Drought reduces wheat disease risk

MEDICINE HAT, Alta. — There may be a silver lining in the cloud of the 2017 drought in much of southern Alberta and Saskatchewan.

It has probably reduced the likelihood that wheat streak mosaic virus will be a problem in 2018.

Mary Burrows, a plant pathologist at Montana State University and an expert on the virus, said the drought destroyed the “green bridge” that the leaf curl mite needs to survive and spread the virus.

“In Montana, I would say our risk is really, really low and I think the Alberta-Saskatchewan risk is probably pretty low too because they had the same drought,” said Burrows in an interview at the Farming Smarter Cypress Conference in late October.

“Mostly it’s weather dependent in the fall and whether the weather conditions, moisture and temperature, are conducive to growth and reproduction of the mite, is what we’re finding.”

Burrows said potential was high in Montana for a major outbreak in the 2017 crop year.

Planting and emergence of winter wheat was ahead of the five-year average leading into the growing season and there were plenty of herbicide resistant weeds around to serve as alternative hosts for the leaf curl mite.

Then came the drought. No crop. No wheat streak mosaic virus.

Whether or not the virus is a factor next year, it is becoming more prevalent and more severe when conditions do allow it to strike, said Burrows.

Leaf curl mites, which are about the size of a dust speck, can transmit triticum mosaic and High Plains virus, in addition to wheat streak mosaic. Joint infections of all three are now common, according to surveys from 2015-16.

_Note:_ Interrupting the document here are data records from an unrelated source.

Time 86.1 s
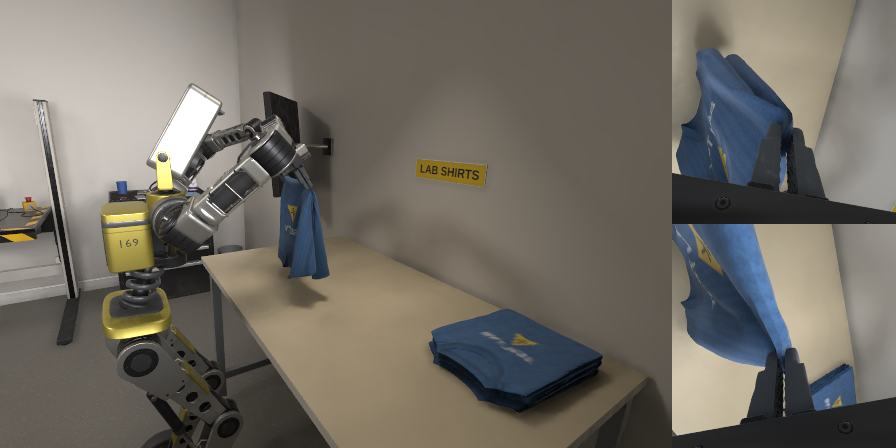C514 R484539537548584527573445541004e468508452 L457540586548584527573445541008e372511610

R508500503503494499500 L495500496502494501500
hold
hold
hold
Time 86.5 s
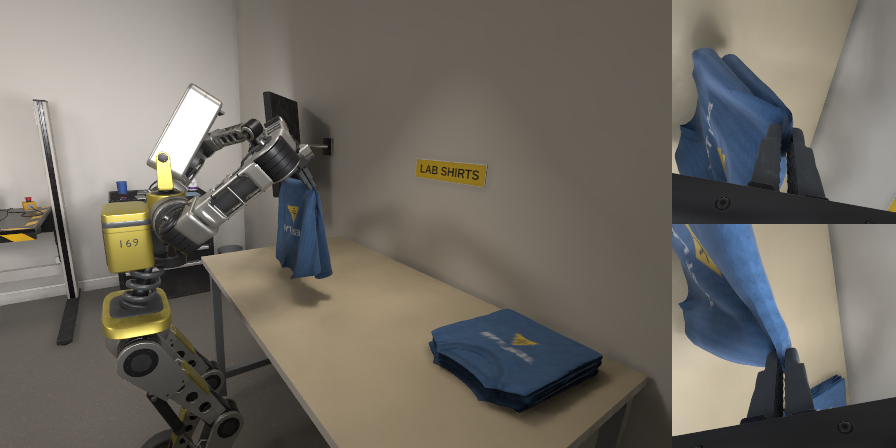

“The situation has changed from having barely any … we have them very commonly now and there are two or three viruses in every plant.”

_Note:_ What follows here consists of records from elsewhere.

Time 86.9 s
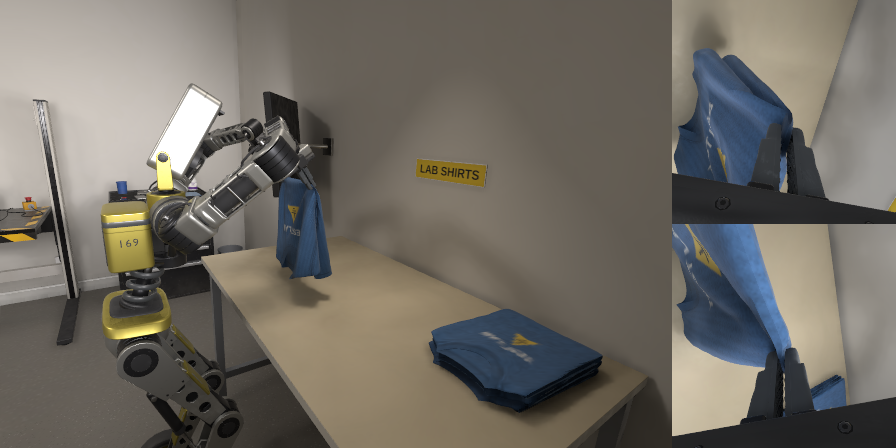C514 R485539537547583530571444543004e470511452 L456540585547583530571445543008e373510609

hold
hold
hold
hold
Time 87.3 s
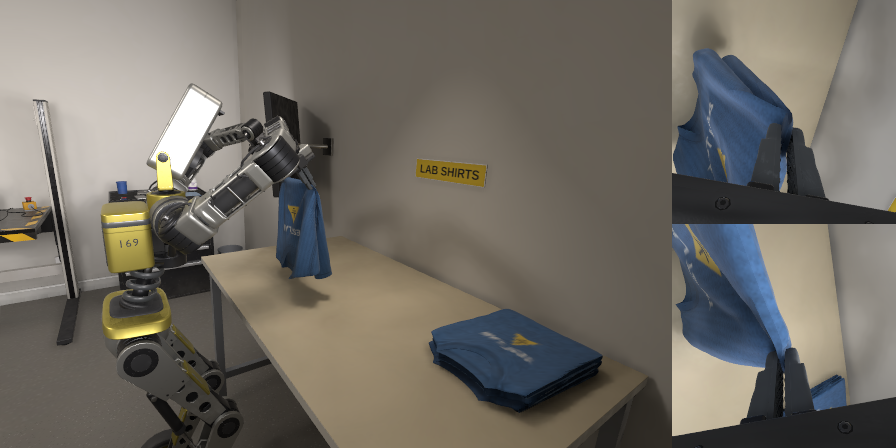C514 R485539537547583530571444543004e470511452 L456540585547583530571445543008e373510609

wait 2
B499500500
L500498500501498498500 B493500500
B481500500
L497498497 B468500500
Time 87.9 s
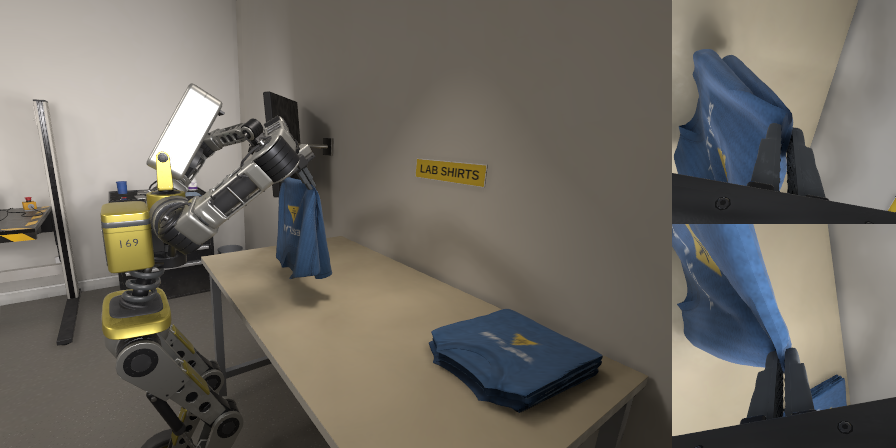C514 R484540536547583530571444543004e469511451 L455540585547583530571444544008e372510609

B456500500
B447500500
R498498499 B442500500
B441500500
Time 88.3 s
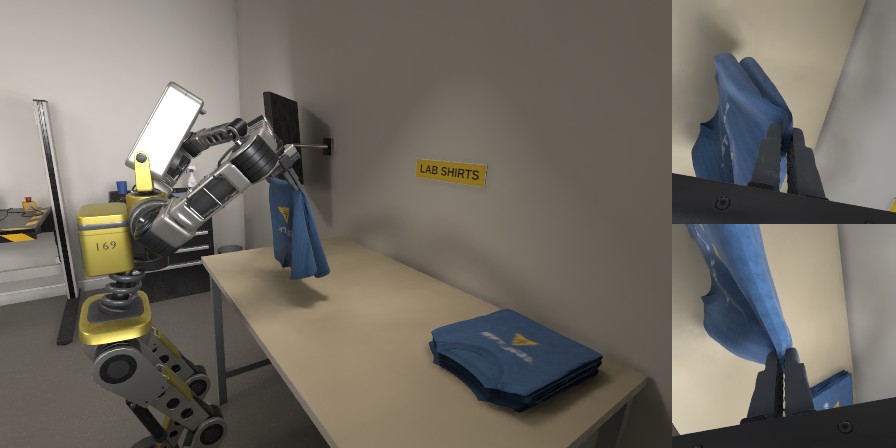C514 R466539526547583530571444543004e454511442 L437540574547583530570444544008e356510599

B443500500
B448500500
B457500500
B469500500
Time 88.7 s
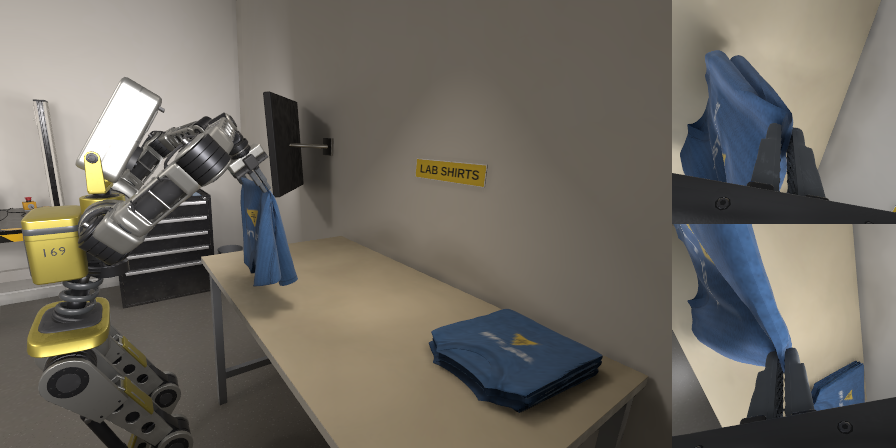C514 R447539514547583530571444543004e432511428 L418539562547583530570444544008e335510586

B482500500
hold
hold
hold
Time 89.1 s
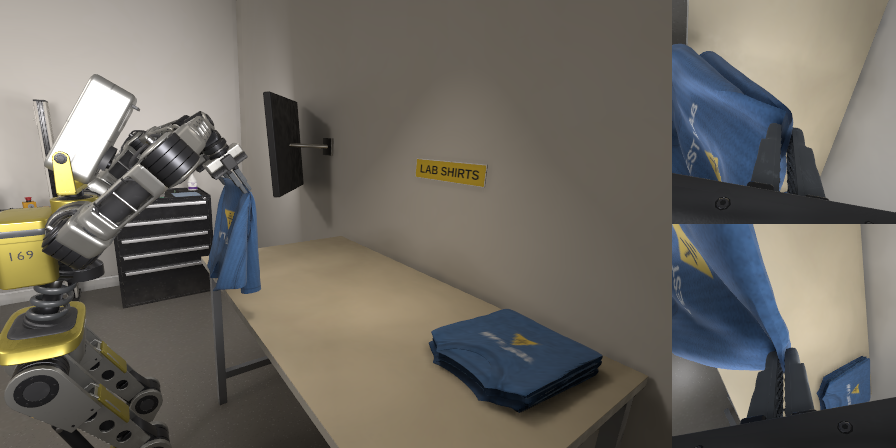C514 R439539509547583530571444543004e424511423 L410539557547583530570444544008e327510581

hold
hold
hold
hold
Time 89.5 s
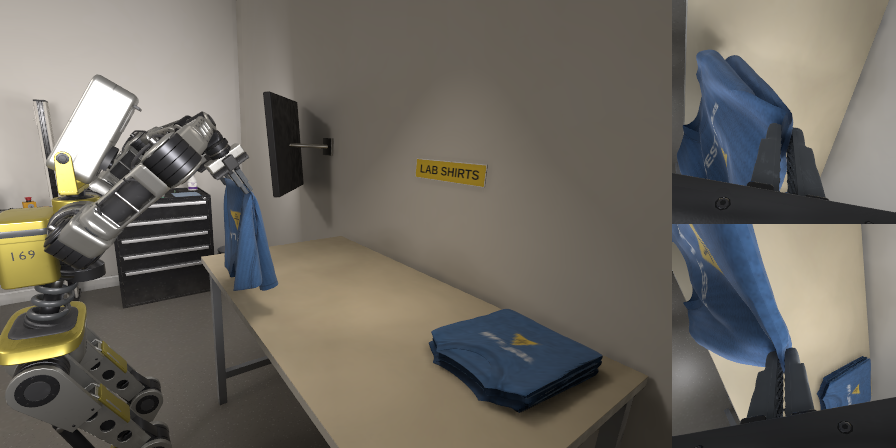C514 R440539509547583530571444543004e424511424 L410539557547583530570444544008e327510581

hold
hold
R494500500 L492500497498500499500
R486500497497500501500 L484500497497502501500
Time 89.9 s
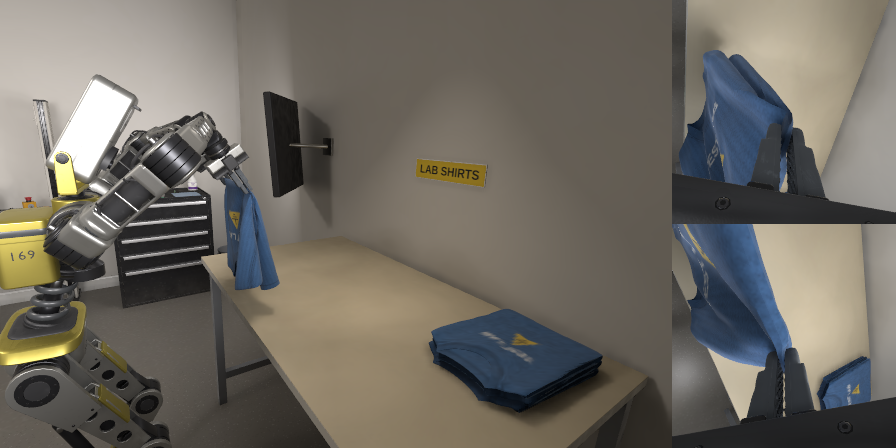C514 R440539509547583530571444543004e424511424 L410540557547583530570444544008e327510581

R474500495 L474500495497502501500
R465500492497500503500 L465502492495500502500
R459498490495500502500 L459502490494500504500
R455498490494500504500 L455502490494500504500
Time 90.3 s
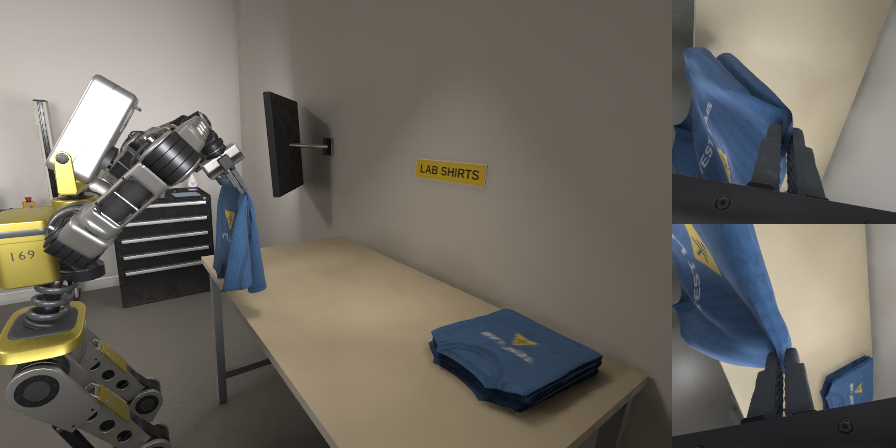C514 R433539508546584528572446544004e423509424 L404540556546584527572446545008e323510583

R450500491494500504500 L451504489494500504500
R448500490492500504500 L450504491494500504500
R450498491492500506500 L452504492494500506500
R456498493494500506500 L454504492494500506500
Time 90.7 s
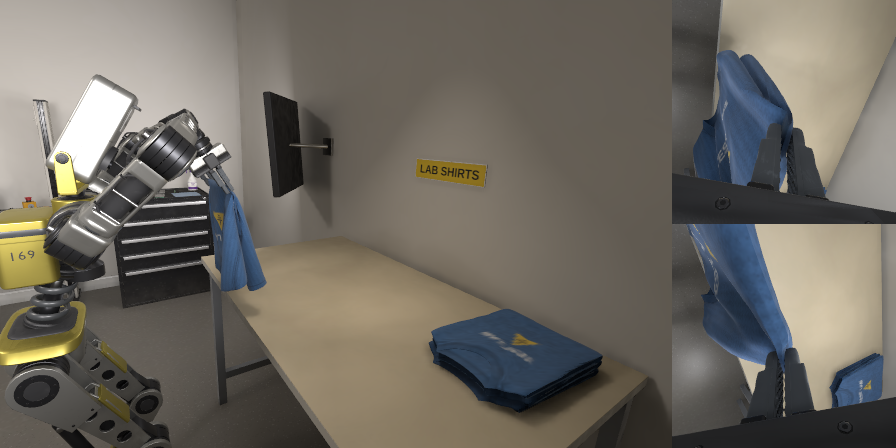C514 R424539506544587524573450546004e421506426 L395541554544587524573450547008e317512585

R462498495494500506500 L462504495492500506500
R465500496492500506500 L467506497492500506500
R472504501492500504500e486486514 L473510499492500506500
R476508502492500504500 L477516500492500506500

Controls options are limited.

“There really is no chemical option … and the chemicals people do use are probably harming their beneficials. We’re doing some insecticide trials this year and looking at the beneficials and the pests as well in response to the insecticides. We’re still waiting on those results.”

Burrows said a devastating outbreak of wheat streak mosaic virus in 2015-16 was caused by several factors, among them widespread hail, well-above-average rainfall and an extended fall without frost.

The low value of wheat at the time, plus hail damage, led farmers to graze their wheat, allowing a green bridge for the virus-carrying mites to survive.

“Grazing is a great way to keep wheat streak going, especially if you’re using cows,” said Burrows. Cattle tend to leave enough foliage for mite survival. Goats and sheep might be more effective, but high numbers would be required and even then, might not eliminate the green bridge.

An early sign of the virus in spring is a yellowing crop. Farmers’ first reaction is to add fertilizer but if wheat streak is the culprit, more fertilizer will worsen the damage, Burrows said.

“The mite actually reproduces faster on healthy plants, so this is one of those starve a virus situations.”

According to her studies, wheat streak mosaic virus has become a bigger issue due to earlier planting dates for winter wheat, large scale production, higher numbers of grassy weeds and volunteer wheat due to no-till practices, poor control of volunteer weeds and wheat and higher seeding densities.